Reframing Literacy
by Steve Petro
Five years ago, I decided to leave my teaching job at a small Quaker school on the Main Line to teach in Philadelphia. At the time, I was rather proud of myself. In the previous four years, I had transformed my teaching and aligned my practice with the school’s “diagnostic and prescriptive” framework. At Delaware Valley Friends School, a school for students with language-based learning disabilities, we teachers identified students’ weaknesses and then, like surgeons, excised those weaknesses with “remediation” and “compensatory strategies.” Those four years made me feel like an expert, like a fixer. And while I didn’t think that I could just swoop in and save my “city students,” I did feel confident that I possessed the knowledge and skills to help them “if they wanted it.”
I remember in my first week at Swenson, I created and assigned, a six-page grammar diagnostic. I explained to the students that it was just a diagnostic: I wasn’t going to evaluate them, I wasn’t going to grade it right or wrong, I was just going to use it to determine what they knew and what they needed taught. I had one student , a very outspoken young woman, who said several times (each time more incensed than the time before): “Why would you give us a test without teaching any of this stuff???” I tried to explain again that I wasn’t grading it, but she was irate . . . and I couldn’t understand why. At the time, it seemed to me that this young woman was either so hard of hearing, so crazy, or just so stupid that she couldn’t understand what a diagnostic was.
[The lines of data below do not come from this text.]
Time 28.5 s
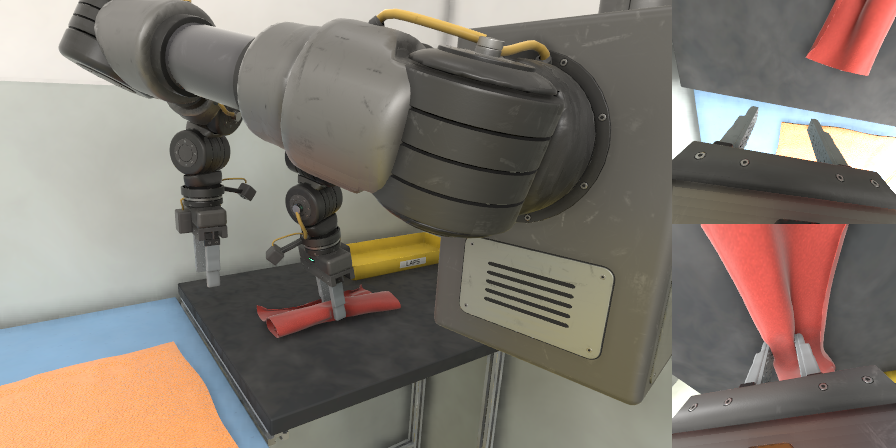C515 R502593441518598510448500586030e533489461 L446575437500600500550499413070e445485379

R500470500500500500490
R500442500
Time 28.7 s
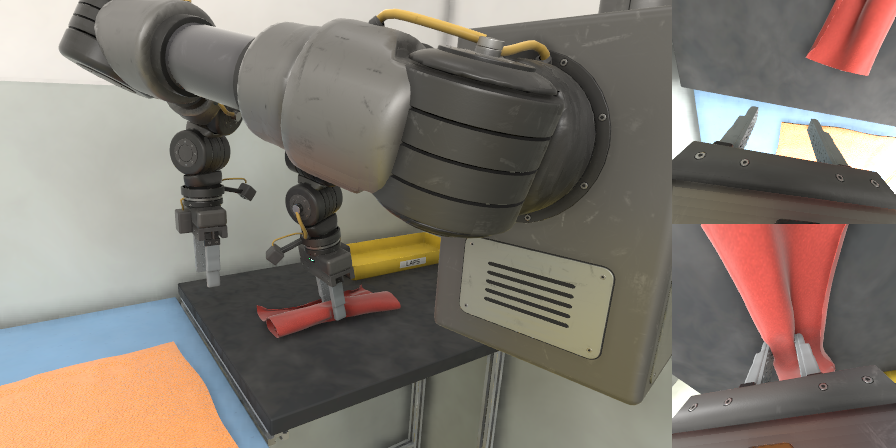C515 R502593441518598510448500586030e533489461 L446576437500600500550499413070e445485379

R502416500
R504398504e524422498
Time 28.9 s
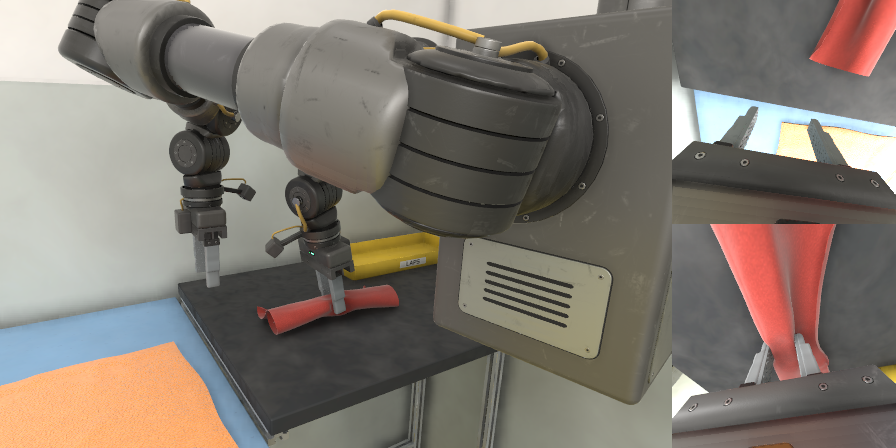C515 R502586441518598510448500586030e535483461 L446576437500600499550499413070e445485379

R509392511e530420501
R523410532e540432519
What I didn’t do was put myself in her place and really listen to her. If I had, I would have seen that here was a young person, in her first week of high school. Like most of the students, she had no doubt travelled far to come to Swenson Vocational, way up in the Far Northeast. People she didn’t know, people who didn’t look like her, people that weren’t from her neighborhood, surrounded her. She was certainly nervous, nervous about how she would be perceived, nervous that she would be labeled, categorized, dismissed. She probably, in that first week, wanted nothing more than to demonstrate what she knew, to show me and everyone else that she had knowledge, that she was smart, that she should be valued and appreciated. But I didn’t give her an opportunity to show those things. What I provided was an impossible test, a test designed to discover how little my students knew, a test that, sure, at one level helped me discover what I would teach that year, but at another level would just confirmed the preconception I had that these kids weren’t as smart as those I taught in suburban private schools.
Partly out of a need to move forward and survive, and partly from a very real desire to suppress feelings of shame, I had buried most of my memories of that first year at Swenson. But over the last few weeks—as we have here at PhilWP, I have reframed literacy to include my students’ experiences and voices—these moments of dissonance have come back. I’ve realized that while the deficit model I learned at DVFS had made me feel confident as an instructor and made me feel that I had something to offer the students, it also made me deaf to my students’ voices, deaf to their experience of school, deaf to their experience of the world, and deaf to their knowledge. And the students knew it. They could recognize me as smart; they could see that I had knowledge of a world that they knew nothing about, but they also knew that I didn’t always respect their experiences, that I didn’t always respect their knowledge, and most regrettably, that I didn’t always respect them.
Steve Petro teaches English and Journalism at Parkway West High School. Steve joined the Philadelphia Writing Project in 2013 as a teacher consultant.